According to the Japanese Gastric Cancer Treatment Guidelines of the Japanese Gastric Cancer Association (JGCA), D1 lymphadenectomy for distal gastrectomy includes stations Nos. 1, 3, 4sb, 4d, 5, 6, 7; D1+ lymphadenectomy includes D1 and stations Nos. 8a, 9; D2 lymphadenectomy includes D1 and stations Nos. 8a, 9, 11p, 12a (5).

Pathology

Two pathologists independently examined the histologic sections, and disagreements were resolved by discussion to determine the final diagnosis. The carcinoma lesions together with the surrounding gastric wall were fixed in formalin and cut into multiple 5 mm slices, which were parallel to the lesser curvature. As many LNs as possible were retrieved for adequate staging. According to the current guidelines for gastric cancer, examining at least 15 LNs is strongly recommended for adequate staging (6,13). The 8th Edition of the AJCC TNM staging classification for carcinoma of the stomach was applied to re-stage the cancers of all patients in this study.

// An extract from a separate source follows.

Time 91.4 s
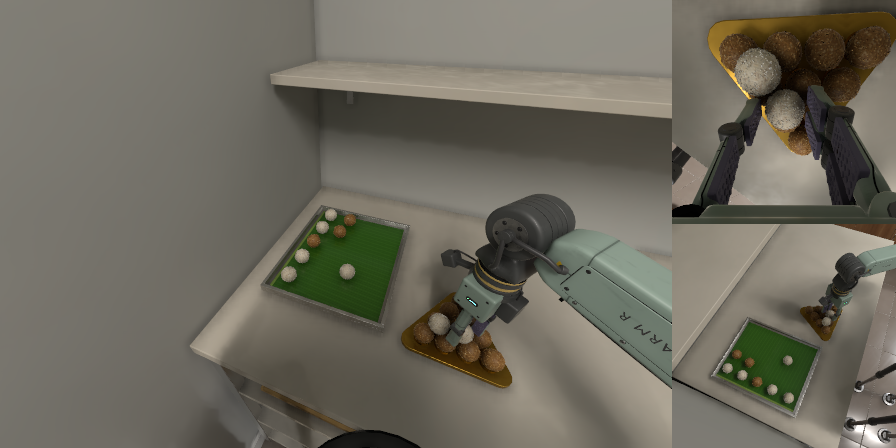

The pathology report generally included tumor size, pT, pN, status of margin, LVI, status of mucosa, status of LNs, number of LNs retrieved, macroscopic type, and histologic grade.

Statistical analysis

Five-year overall survival (OS) rates were calculated using Kaplan-Meier survival analysis. The number at risk was also shown in all Kaplan-Meier curves. Two-sided χ2 tests or two-tailed t-tests were performed for comparison of clinicopathologic features between patients who underwent D1+ and D2 lymphadenectomy. The log-rank (Mantel-Cox) test was conducted in the univariate analysis to identify independently significant prognostic factors and prognostic factors correlated with LN metastasis. Multivariate analysis was applied to identify significant factors correlated with prognosis, including lymphadenectomy and all significant factors identified by univariate analysis. Univariate analysis was firstly applied to find the potential prognostic factors. Then multivariate analysis was applied to identify significant factors correlated with prognosis, including all significant factors identified by the univariate analysis and the factor lymphadenectomy. Moreover, scatter-plots and population pyramid figures were used to compare the distribution of metastatic LNs and retrieved LNs between patients who underwent D1+ and D2 lymphadenectomy. A P-value of less than 0.05 was defined as statistically significant. IBM SPSS v.22.0 statistical software was used for all statistical analyses (SPSS Inc., Chicago, IL, USA).

Results

In total, 390 patients with locally advanced gastric cancer who underwent distal subtotal gastrectomy were assessed for eligibility in this study. The age of the entire population ranged from 30 to 70 years. Of these patients, 114 patients underwent D1+ lymphadenectomy and 276 patients underwent D2 lymphadenectomy. Among the patients who underwent D1+ lymphadenectomy, 30 (26.3%) were female and 84 (73.7%) were male; among those who underwent D2 lymphadenectomy, 88 (31.9%) were female and 188 (68.1%) were male.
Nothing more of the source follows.